There are no quick fixes Jennie. 9 months is a short time with respect to thyroid. It took almost 2 years for me to optimise dose and feel well and a year is not an uncommon length of time.

Jefner profile image
Jefner in reply to Clutter

How the hell did you cope for 2 yrs?

Would you believe my gp offered me some t3 last week. Apparently only one other at the surgery has been prescribed it.

I do have some as you know from other post but just too frightened of trying it nd upsetting things more, esp now my tsh has shot up!

I have a phone appt with him tomos morning. Am wondering if t3 is the way to go now but how would dose be calculated cus my results show high tsh and high rt3.

You have hashis as well? Did u have regular fluctuations in your levels? How did you get yours right? Were your levels similar to mine...all over the place? At what point did you say sod it and try t3?

Clutter profile image
Clutter in reply to Jefner

Jefner,

10mcg T3 is equivalent to 30mcg Levothyroxine. You could start with 10mcg added to 125mcg Levothyroxine. Probably best to divide T3 into 2 x 5mcg doses and take the first with Levothyroxine and the secon 8-12 hours later.

I did have Hashi's and the fluctuations made me very unwell but Hashi's cleared when I had thyroidectomy. My problems post thyroidectomy were due to intolerance to Levothyroxine and over medication by my oncologist. It was 15 months before I started self medicating T4+T3 and took almost six months to optimise doses.

Jefner profile image
Jefner in reply to Clutter

My ultrasound on thyroid last month revealed i have very little left, only 2cm on one side and barely detectable on the other side.

When we spoke about t3 last time u suggested one small dose of 6.25 initially.

Could it be the hashis causing all my fluctuations or that i have tweaked my levo so much this yr?

Clutter profile image
Clutter in reply to Jefner

Jefner,

Could be Hashi's causing fluctuations but the reductions in dose were too much too. If you've hardly any functioning thyroid gland 75/100mcg is insufficient as shown by your high TSH.

I didn't know TSH was 15.70 when I suggested 6.25mcg T3. 2 x 5mcg is still a small dose. If you are anxious about side effects start with 5mcg and increase to 10mcg a week later.

Jefner profile image
Jefner in reply to Clutter

Yeah i know hun cus latest test only came through beginning of month.

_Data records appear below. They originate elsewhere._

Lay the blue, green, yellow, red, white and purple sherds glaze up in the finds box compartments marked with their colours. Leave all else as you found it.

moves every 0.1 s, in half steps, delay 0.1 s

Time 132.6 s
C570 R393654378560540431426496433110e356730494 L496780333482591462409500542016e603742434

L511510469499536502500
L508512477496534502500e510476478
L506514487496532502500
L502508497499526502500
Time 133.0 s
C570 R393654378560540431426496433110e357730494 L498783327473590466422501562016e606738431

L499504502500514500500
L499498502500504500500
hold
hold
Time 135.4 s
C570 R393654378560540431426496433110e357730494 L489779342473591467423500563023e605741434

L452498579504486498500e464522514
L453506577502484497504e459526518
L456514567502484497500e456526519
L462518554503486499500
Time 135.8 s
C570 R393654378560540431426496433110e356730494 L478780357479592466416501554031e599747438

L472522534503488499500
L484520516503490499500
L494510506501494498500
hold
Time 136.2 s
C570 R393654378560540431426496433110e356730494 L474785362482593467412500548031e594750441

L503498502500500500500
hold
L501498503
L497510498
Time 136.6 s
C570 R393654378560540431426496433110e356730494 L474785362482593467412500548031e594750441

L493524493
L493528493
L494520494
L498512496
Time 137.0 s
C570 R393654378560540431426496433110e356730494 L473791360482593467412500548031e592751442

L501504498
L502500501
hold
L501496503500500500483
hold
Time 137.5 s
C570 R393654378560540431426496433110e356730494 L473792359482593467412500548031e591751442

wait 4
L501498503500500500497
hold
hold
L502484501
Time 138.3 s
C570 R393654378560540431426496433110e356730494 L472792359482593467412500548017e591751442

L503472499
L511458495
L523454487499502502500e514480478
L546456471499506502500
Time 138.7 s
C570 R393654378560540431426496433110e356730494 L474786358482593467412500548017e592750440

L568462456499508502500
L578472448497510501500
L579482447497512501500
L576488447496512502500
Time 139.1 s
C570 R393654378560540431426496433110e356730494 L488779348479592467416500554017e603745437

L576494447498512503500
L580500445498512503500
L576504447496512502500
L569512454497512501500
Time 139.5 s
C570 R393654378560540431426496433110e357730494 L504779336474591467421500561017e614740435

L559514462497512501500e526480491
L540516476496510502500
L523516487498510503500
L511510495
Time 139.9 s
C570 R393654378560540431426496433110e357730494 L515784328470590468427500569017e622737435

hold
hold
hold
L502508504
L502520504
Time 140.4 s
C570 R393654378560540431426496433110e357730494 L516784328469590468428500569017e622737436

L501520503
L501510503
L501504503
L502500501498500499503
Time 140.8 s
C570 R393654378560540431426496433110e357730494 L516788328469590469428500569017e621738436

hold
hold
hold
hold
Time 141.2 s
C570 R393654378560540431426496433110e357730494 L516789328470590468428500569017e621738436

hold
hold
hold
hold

As regards taking my levo at night, i had todays dose around 8-9am. What is a safe time tonight to take it, even if i have to set my alarm thru the night?

Clutter profile image
Clutter in reply to Jefner

Jefner,

It'll be safe to take it whatever time you go to bed. There's no need to wake yourself up to take it.

Jefner profile image
Jefner in reply to Clutter

Wasnt sure that i would need to leave a certain amount if hrs between doses.

From your long experience on here, with someone in my situation, have you come across many members who have benefitted greatly by adding t3?

Clutter profile image
Clutter in reply to Jefner

Jefner,

Most people with low FT3 benefit when T3 is added. I've only come across two or three members who haven't been able to tolerate T3.

Jefner profile image
Jefner in reply to Clutter

I will mention t3 to doc tomos and get some whilst he is offering it!

Should i stay on 125 and add a tiny amount of t3 later in the day cus i dont want it affecting my high cortisol levels?

Clutter profile image
Clutter in reply to Jefner

Jefner,

Why would T3 affect cortisol levels any more than Levothyroxine does?

You can take it any time of day as long as you take it away from food and drink and supplements and meds. Try taking it with your Levothyroxine dose at night. If it disturbs sleep take it late afternoon or earlier.

Jefner profile image
Jefner in reply to Clutter

Cus t3 is a stimulant isnt it?

Clutter profile image
Clutter in reply to Jefner

Jefner,

No! T4 and T3 are thyroid hormones and Levothyroxine (T4) and Liothyronine (T3) are thyroid hormone replacement.